モンスター現る
なんとか帰る機会をうかがいたいノーラだったが、知らず知らずのうちに村の入口までやってきてしまっていた。
外の野原が見えてきて、おびえたように歩をゆるめた。
ブライアンの背に声をかける。
「あ、あのぅ、やっぱりやめませんか。危ないし、明日にでもすれば……?」
「今日サボれば一日分の経験値が無駄になるだろう。さすがにそれは困る」
と、彼はまじめな顔で振り返る。
「この村に来るのだってかなり大変だったのだからな。
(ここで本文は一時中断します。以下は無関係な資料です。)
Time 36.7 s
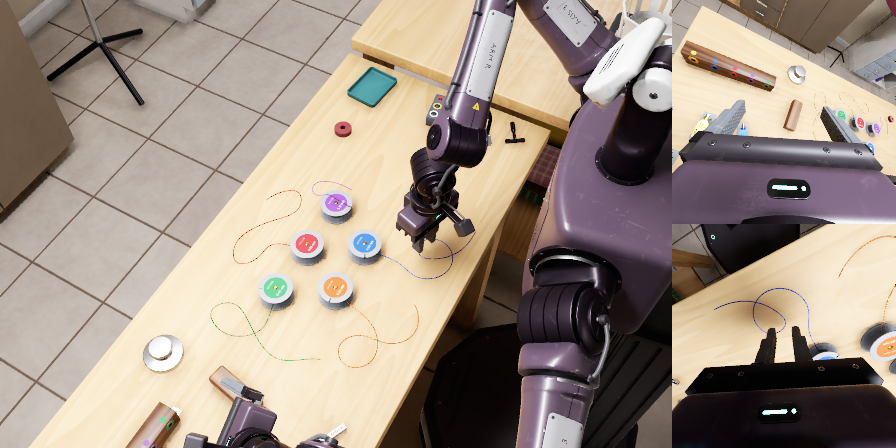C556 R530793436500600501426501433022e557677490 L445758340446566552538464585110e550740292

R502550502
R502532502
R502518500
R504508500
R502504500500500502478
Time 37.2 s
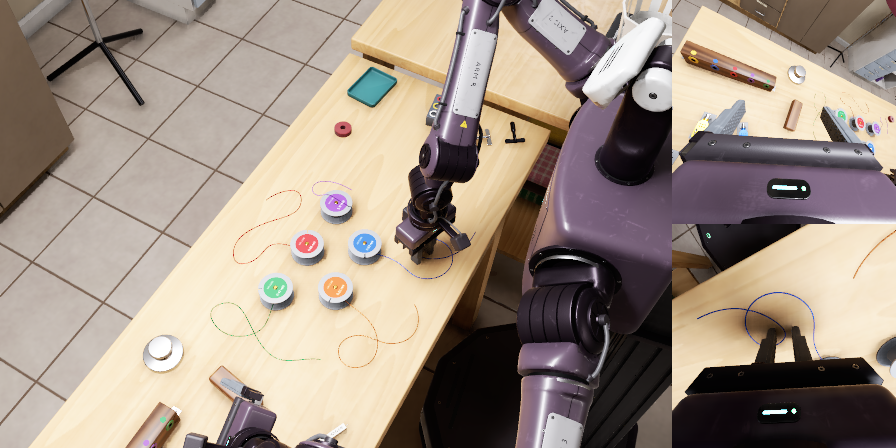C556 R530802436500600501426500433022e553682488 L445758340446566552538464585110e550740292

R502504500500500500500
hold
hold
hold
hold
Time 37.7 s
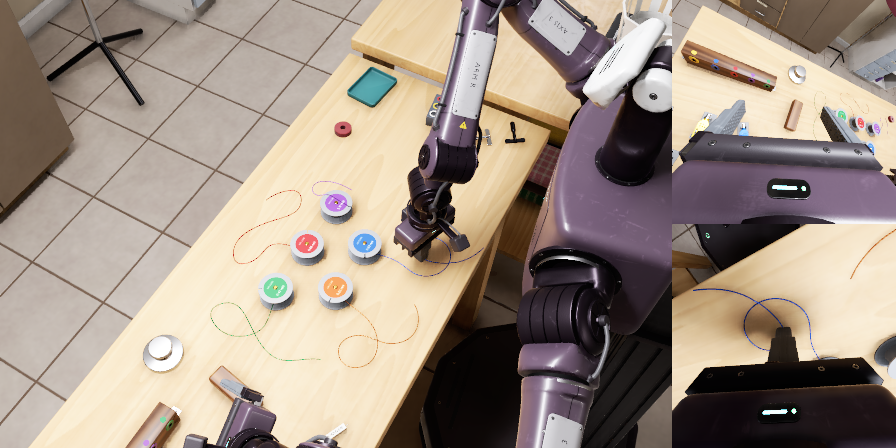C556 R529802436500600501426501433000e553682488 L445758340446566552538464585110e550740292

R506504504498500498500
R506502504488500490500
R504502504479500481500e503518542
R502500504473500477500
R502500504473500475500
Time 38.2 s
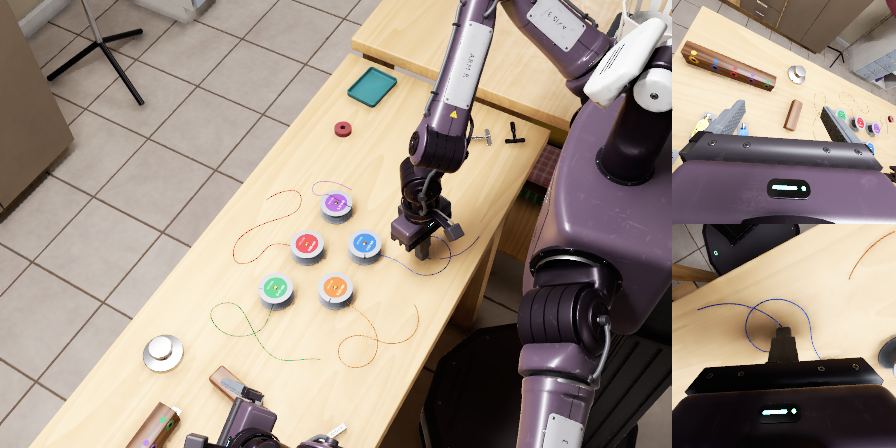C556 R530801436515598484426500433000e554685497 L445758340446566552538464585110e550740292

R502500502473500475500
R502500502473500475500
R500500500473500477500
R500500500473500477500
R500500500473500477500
いつまでもそんな状態では冒険に困る」
それに付き合わされるこっちのが大変だよ……とノーラは思った。
でもぉ、と、何とかやらないで済む方法を考えながらだだをこねているノーラだったが……間もなく村の外のだだっ広い平原との境目まで連れ出されてしまった。
う、うえぇ、とうろたえながら外を見回すノーラ。
行商団などに守られていない状態でこんなところにくるのは一体どれくらいぶりだろうか?
考えると身がすくむ。
ここを一歩出ればもう、安全地帯ではなくなる。
一般人などではとても敵わない凶悪なモンスターが、いつ出てきてもおかしくない場所なのである。
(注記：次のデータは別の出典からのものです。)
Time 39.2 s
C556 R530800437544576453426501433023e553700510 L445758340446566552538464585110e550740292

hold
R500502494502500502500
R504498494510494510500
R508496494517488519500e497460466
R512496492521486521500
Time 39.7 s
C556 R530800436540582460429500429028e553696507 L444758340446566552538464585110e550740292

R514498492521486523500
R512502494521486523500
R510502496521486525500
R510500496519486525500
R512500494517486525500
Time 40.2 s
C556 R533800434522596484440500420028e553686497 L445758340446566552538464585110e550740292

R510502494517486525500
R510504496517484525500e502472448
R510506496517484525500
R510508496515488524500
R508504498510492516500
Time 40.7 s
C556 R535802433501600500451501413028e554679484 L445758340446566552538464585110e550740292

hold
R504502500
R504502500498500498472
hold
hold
「さすがに、僕らだけでここまで来ると、結構緊張するね」
ユーリも横で外を眺めていた。
いつも落ちつている彼だが、このときばかりは中々神経を張り詰めさせているようである。
ユーリと隣同士、というのは中々だが……恐怖の方がまさって、ああぁ帰りたい帰りたい、と心の中で唱えだすノーラだった。
ふと前を見ると、ブライアンは、そそくさと外に出て行っていた。
とてもじゃないが一人で出る気はしない平原に、すたすたと歩いている。
「それにしても……よく平気ですね、あの人」
ブライアンは、平原の短い距離を、歩いては方向転換して戻り、また少し歩いては逆方向に戻り、ということを繰り返していた。
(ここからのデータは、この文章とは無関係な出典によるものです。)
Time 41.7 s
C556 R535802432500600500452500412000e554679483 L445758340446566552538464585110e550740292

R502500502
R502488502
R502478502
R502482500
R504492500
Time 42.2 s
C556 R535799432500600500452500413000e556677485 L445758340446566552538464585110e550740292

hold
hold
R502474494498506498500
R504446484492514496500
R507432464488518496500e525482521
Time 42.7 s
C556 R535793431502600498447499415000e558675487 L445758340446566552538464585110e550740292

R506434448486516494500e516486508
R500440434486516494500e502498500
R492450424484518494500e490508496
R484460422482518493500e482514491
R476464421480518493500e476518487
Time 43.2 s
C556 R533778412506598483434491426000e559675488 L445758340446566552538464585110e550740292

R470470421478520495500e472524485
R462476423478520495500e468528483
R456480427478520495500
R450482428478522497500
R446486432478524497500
傍目には何をやっているのかと思うような行動だが、モンスターをおちょくる行動と考えればまあ、わからないでもない。
「でもあんなところまで行って、一気に囲まれたらどうするつもりなのかな……」
「そのために僕らを呼んだんだろう」
改めて、無責任だなぁ、とノーラは思った。
だが村の近くで冒険者に死なれても、寝覚めが悪い。
一応、ブライアンが倒れたらダッシュして連れ帰ろう、というくらいの気持ちは持って眺めることにした。
――と。
すたっ、と草原の誰もいないはずの方向から、足音が鳴る。
見ると、そこに、草を踏む人影に似た何かがあるのに気付く。
ノーラは、思わず背に冷や汗をかいて指した。
「あ、の、ユーリ? あれっ」
「あれは……間違いない、モンスターだ!」
ブライアンも気付いて振り返ると、その影はたっ、たっ、と進んでブライアンに近づいていっていた。
一匹のモンスターである。
「インプだな」
かたかた震えているノーラの横で、ユーリが言った。
浅黒い肌に、角のある頭を持っている。
そして鋭利な爪を持った、人間に似た体型のモンスター、インプだった。
ブライアンが言うように、モンスターの中では弱い範疇のものだが、それでも普通の人間などよりはよほど強い存在である。
体力をはじめとした力が人間の数倍以上あるなどといわれ、多くの村人に恐れられていた。
冷静に見ると、ノーラたちとの距離も結構近い。
インプの非人間的な肌に、牙のある口から漏れるキキッ! という甲高い鳴き声も目の前であるかのように感じられた。
モンスターを近くで見たことはあまりないノーラだったが……足がすくんでいた。
実は、小さい頃にモンスターに襲われかけたことがあって、そのときは間一髪で助かったが、その記憶からモンスターには普通以上に恐怖心があって苦手だった。
たじたじになって、離れて見るしかなかった。
だが、ブライアンはモンスターと見るや、すらりと剣を抜いた。
「ようやく現れたな、経験値め。さっさと始末してやる」
威勢のいい言葉と共にかちゃりと切っ先をインプに向け、構えた。
『キキィッ!』
視界に入ると、インプはそれを敵意と見なしたか、威嚇するように鳴いてブライアンに距離を詰めた。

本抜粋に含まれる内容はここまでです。